I want to thank Dr. Frank Lowney from the Digital Innovation Group at Georgia College & State University for this informative guest post.

If you’re interested in captioning your videos, you’ll find this interesting. A useful, more advanced workflow, Dr. Lowney describes how to use the Enhanced Dictation feature in MacOS X 10.9 (Mavericks), combined with Audio Hijack and Soundflower to turn recorded audio into a text file. This can be extremely handy for anyone that needs to create captions for a video, but lacks the transcribed text. Without further ado….

***

By Dr. Frank Lowney

The pressure is on to to make screencasts and other online video more accessible. One important aspect of that challenge is to make video more accessible to persons who are deaf or have difficulty hearing. For video content creators, this means providing a transcript or, better, providing subtitles to that video so that dialogue may be viewed in the same context as the video.

The problem is that many videos are created without a script that is followed closely by the speakers in that video.
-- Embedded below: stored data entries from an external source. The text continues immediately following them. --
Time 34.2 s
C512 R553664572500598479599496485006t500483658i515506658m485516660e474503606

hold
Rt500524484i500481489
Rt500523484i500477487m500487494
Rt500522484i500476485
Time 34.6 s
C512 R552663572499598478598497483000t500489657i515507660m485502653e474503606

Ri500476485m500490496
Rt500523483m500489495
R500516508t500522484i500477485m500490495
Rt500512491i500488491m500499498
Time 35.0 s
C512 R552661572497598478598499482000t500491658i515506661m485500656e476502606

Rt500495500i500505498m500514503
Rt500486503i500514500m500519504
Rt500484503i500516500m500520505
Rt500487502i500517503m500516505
Indeed, many important videos are created in ad hoc fashion (interviews, panel discussions, conference presentations and the like) where scripts would be totally inappropriate.
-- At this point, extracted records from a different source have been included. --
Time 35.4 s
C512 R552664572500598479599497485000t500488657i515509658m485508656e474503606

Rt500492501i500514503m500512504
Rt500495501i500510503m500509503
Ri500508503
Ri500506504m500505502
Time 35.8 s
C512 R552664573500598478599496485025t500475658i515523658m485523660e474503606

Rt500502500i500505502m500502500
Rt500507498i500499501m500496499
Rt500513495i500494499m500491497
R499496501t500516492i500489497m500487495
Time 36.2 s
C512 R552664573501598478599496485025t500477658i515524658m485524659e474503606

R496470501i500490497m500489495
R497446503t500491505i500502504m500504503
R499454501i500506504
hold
Creating text from speech has become essential to meeting these expectations, especially where all one has to work with is the speech in the audio track of a video. Speech to text (STT) is a bit more difficult than text to speech (TTS) which has been in use much longer.

MacOS X recently introduced Dictation (speech-to-text) as a feature usable in any application that takes text as input. This is quite an advance over having to purchase a two hundred dollar application to accomplish the same end. However, the first iteration of this system required an internet connection so that speech could be uploaded to Apple’s servers where it would be turned into text. This created delays and was difficult to use for substantial bodies of text. However, Dictation was given a significant boost in MacOS X 10.9 (Mavericks) with the introduction of Enhanced Dictation which enables offline use and continuous dictation with live feedback.
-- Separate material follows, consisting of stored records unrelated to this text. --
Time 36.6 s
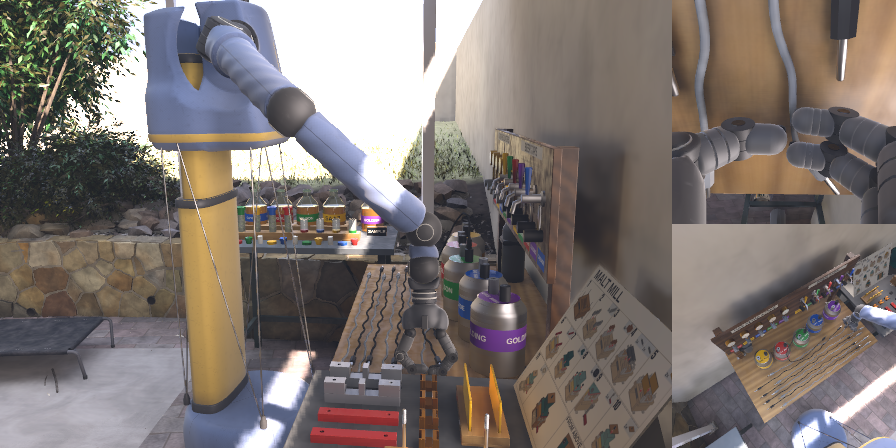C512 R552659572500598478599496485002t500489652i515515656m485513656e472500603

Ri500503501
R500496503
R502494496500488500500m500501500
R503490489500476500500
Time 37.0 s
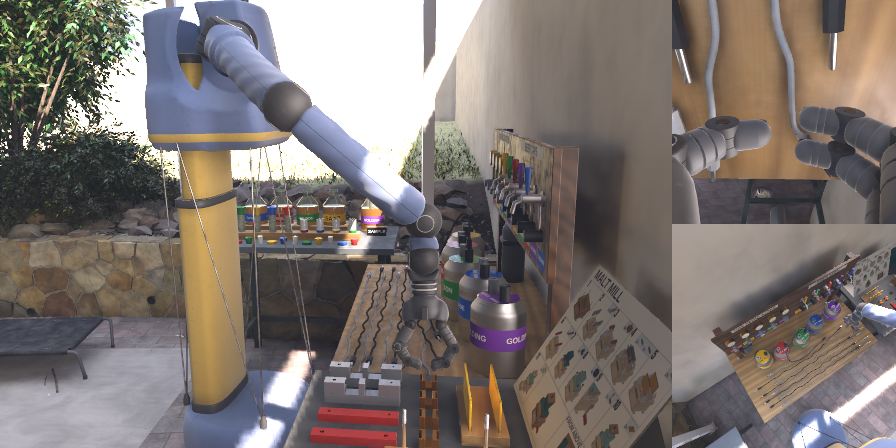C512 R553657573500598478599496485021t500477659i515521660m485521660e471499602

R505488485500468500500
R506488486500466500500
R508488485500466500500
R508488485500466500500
Still, this is a system that assumes a live speaker. There is no obviously easy way to route speech from a recorded file through Apple’s Dictation system to produce usable text.

That’s what this post is all about.

You can, in fact, route the speech in an audio file through Apple’s speech-to-text subsystem and render very usable text output. It isn’t intuitive or Apple-easy but it is something that anyone can accomplish with a bit of determination. Here’s how:

The application at the center of this process is Audio HiJack Pro by Rogue Amoeba ($32 USD). There are two things to set up with this app. The first is to identify the source of the audio. It could be any app that emits audio but I used QuickTime Player X. Thus, I set that app as the audio source as follows:

This will capture the audio from anything that this app plays. My sample audio is from NPR and contains a dramatic reading from noted actor, Sam Waterston and looks like this in QuickTime Player X:

This configuration will grab all the audio from QuickTime Player X as it plays the “NPR Gettsyberg Address” audio file. Next, we use Audio HiJack Pro to send that audio to Soundflower (free). To do that we go to the Effects tab and choose Auxiliary Device Output from the 4FX menu.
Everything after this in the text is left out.